The NHS England Five Year Forward View and Public Health England’s From Evidence into Action highlight the need to focus on a preventative approach to improve population health and wellbeing and to ensure health and social care costs remain affordable.
PHE recognised the need to engage a wider public health workforce to achieve these desired improvements in health and wellbeing and reductions in health inequalities. The allied health professions (AHPs), with a workforce of over 170,000 in the UK, have the potential make a significant contribution to this.
In April 2014, the professional bodies of the twelve allied health professions in the UK agreed a collective ambition to be recognised as an integral part of the public health workforce. Since then the professions have worked with PHE to raise the profile of the contribution AHPs can make to the public’s health.
This has clearly had an impact, AHPs are talking more about their public health role and system leaders have cited AHPs as a group with the enthusiasm, expertise and opportunity to contribute to improving the public’s health and wellbeing.
We have made fantastic progress and now we need to ensure that this momentum is maintained. It’s why I am proud to have supported the AHP Federation to produce ‘A strategy to develop the capacity, impact and profile of allied health professionals in public health’, published today (8 Dec).
The strategy’s vision is for AHPs to be recognised as an integral part of the public health workforce, with responsibility for designing and delivering improvements to health and well-being and reducing health inequalities.
The goal of the strategy is for public health to be part of every AHP’s role while also championing their specialist skills and knowledge that are a key part public health leadership and service re-design.
The 12 AHP professional bodies, the Council for AHP Research, the Council of Deans for Health and the Royal Society for Public Health (RSPH) have supported the development of this strategy and will be working independently and collectively to implement its vision and goals.
AHPs in practice and academia have demonstrated a marked increase in focus on population health and health inequalities. Many AHP interventions whilst not traditionally recognised as public health are contributing to prevention and health improvement.
It is clear that knowledge about what improves population health is required to support changes in practice and therefore PHE commissioned a team of academics led by Sheffield Hallam University to undertake an initial review to:
- Identify examples where there is good evidence of impact on public health by AHPs and therefore an opportunity to broaden practice
- Identify areas which require more focus to demonstrate impact by AHPs on public health
Today we published the results of this work in a report - The role of allied health professionals in public health - examples of interventions delivered by allied health professionals that improve the publics’ health.

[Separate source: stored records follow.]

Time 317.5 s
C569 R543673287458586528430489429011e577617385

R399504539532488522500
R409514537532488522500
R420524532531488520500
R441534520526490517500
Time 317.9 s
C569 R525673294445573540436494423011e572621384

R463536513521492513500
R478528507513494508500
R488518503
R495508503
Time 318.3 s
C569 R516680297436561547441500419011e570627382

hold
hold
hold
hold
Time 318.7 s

This report has provided some clear examples of where there is evidence of AHP impact on public health. These examples of interventions are intended to stimulate discussion between AHPs and public health specialists.
Traditionally AHPs have focused on therapeutic interventions for individuals and therefore the bulk of the outcomes measured and research undertaken reflects this.
Clearly interventions carried out by AHPs have the potential to impact the health of the wider population; however for this to become a reality, an increased focus on population level outcomes as well as outcomes on overall health and wellbeing for individuals is required.
There is a desire in England to widen the public health workforce contributing to health improvement, but this requires a commitment from AHPs at local level to collect and aggregate data and to make the impact of their interventions more explicit.
A move to demonstrate impact across populations would allow AHPs to systematically improve population health and wellbeing and address health inequalities.
AHPs alongside other health care professionals are responding to the call to action on prevention. Where services are designed by AHPs to deliver population level health outcomes, they will be able to plan evaluation into the intervention in order to demonstrate the impact.
There is an urgent need to develop tools to support the demonstration of population impact of health care professional interventions and I’m looking forward to working with the RSPH, nursing and pharmacy colleagues on this.